MACC — Data and Analytics

The W. P. Carey Master of Accountancy (MACC) is among a select group of accounting master’s programs that offers a data and analytics track in partnership with KPMG.

Delving into the technologies and methodologies used in today’s complex, data-centric audits, the data and analytics track prepares you with the analytical skills and critical thinking needed to keep pace with the modern world.

Distinct opportunity for future accountants

Building upon traditional accounting principles, this program prepares students to excel in a range of professional environments. Hands-on experience is critical to that development. From internships to applied elective courses and beyond, all data and analytics students are encouraged to pursue learning opportunities and experiences with relevance to their future goals.

Rigorous curriculum with real-world relevance

Developed in partnership with KPMG, the data and analytics track provides a solid foundation in the technologies and methodologies used to navigate today’s highly complex and data-centric audit and financial consulting environment.

Note: Data and analytics track curriculum as listed is tentative, pending final approval.

Addresses internal control frameworks and US Generally Accepted Auditing Standards related to an auditor’s consideration of internal controls for purposes of financial statement audits and audits of internal control over financial reporting. The course covers various schemes pertaining to misappropriation of assets, corruption, and fraudulent financial reporting. Using audit software, you will evaluate control risks and fraud detection.

Examines the emerging roles of accounting analytics in business, auditing, and tax contexts. Technological advances have allowed the capture and economic storage of massive accounting and business data; the course focuses on how to productively gather and apply Big Data to a variety of accounting related contexts.

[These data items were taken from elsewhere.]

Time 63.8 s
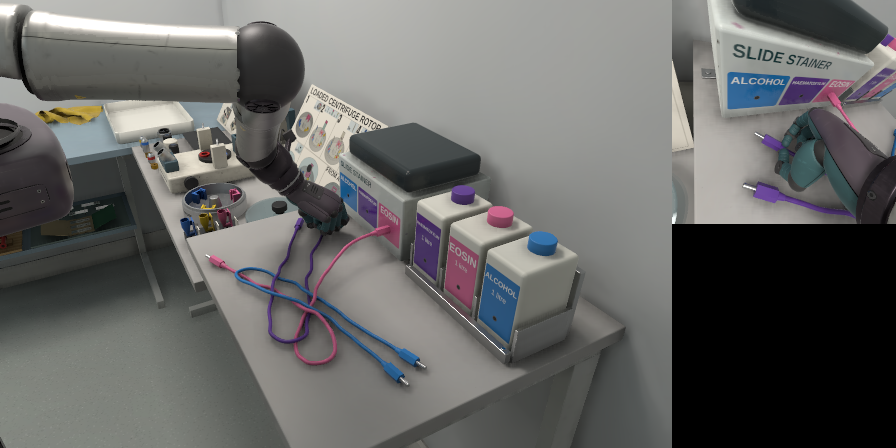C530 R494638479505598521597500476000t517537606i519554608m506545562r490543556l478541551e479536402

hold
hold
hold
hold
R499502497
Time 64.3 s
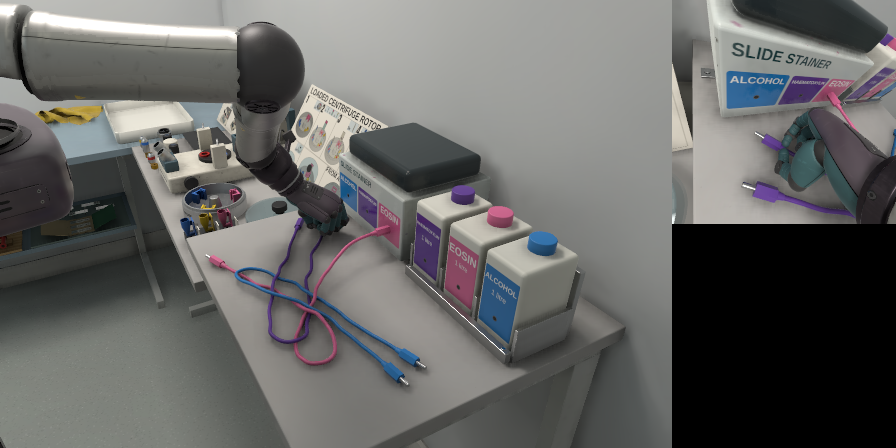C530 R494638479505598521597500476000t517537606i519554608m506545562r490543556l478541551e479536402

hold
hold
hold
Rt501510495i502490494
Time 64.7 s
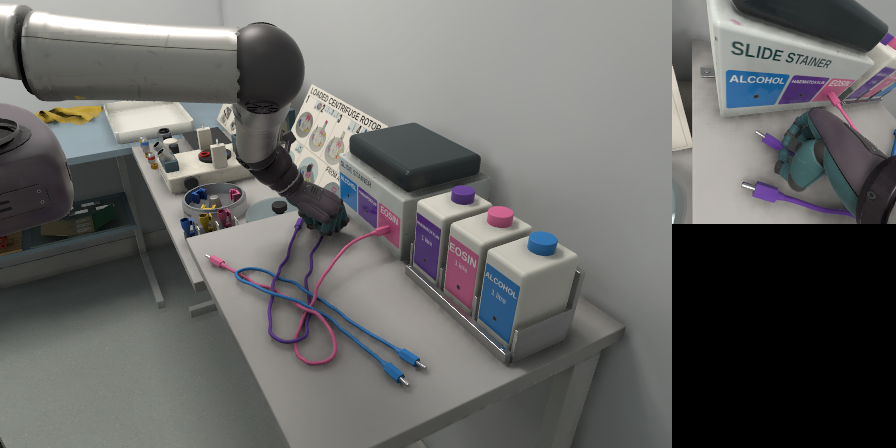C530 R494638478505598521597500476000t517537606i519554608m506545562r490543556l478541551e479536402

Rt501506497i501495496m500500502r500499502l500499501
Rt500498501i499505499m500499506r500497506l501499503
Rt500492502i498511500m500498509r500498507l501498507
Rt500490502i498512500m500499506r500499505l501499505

Learn to understand the data within major accounting information systems and generate meaningful audit and/or tax analytics from the data. A deep understanding of accounting flows, processes, and controls is critical to understanding and building meaningful audit-centric and/or tax-centric analytics.

Builds on skills obtained in the beginning auditing course, including audit planning, evidence, and reporting procedures along with addressing audit risks. Key elements of the course include case- and application-based approaches for evaluating advanced analytical procedures, as well as auditing complex accounting estimates and fair values measurements.

Develops familiarity and expertise with tools and techniques for framing research questions about accounting and financial reporting issues, finding authoritative answers and evidence-based answers to such questions, and communicating the results. This case-based course provides hands-on experience researching relevant accounting issues.

Explores theories of probability and uncertainty through statistics — including descriptive, predictive, and prescriptive analyses — as well as regression and other models to support audit decisions and conclusions.

Analyzes the role of financial statements and non-financial indicators in measuring value creation. You will learn to develop equity valuation models that incorporate business strategy and forecasting in evaluating the economic drivers of value and create and present a high-quality valuation report.

Considers the role of technology-related innovations on audits and auditing performance. The course will look at both capturing data from recent innovations in technologies for audit applications (e.g., IoT) as well as examining roles of these recent technology innovations for audit performance (e.g., cognitive computing).

Examines the design of insightful business data visualizations and dashboards to improve business decision-making. You will learn to apply advanced data visualization techniques to make sense of large data sets including temporal, geospatial, topical, and business data, while also making it easier to digest, present, and utilize for business needs and users.

Explores corporate governance systems by which corporations are directed and controlled, and how these may contribute to sustainable enterprise. A case-based approach facilitates class discussion on the mechanisms of governance, analysis organizational strategies that facilitate sustainable, high–performing organizations, and the balance among various stakeholders.

Introduces the practice of data mining and predictive modeling. You will learn the fundamental principles and techniques of data mining, and examine real-world examples and data to place data-mining techniques in context and develop data-analytic thinking. Through coursework, you will gain a broad set of practical data mining and predictive modeling skills based on hands-on experience with a data mining software, SAS Enterprise Miner.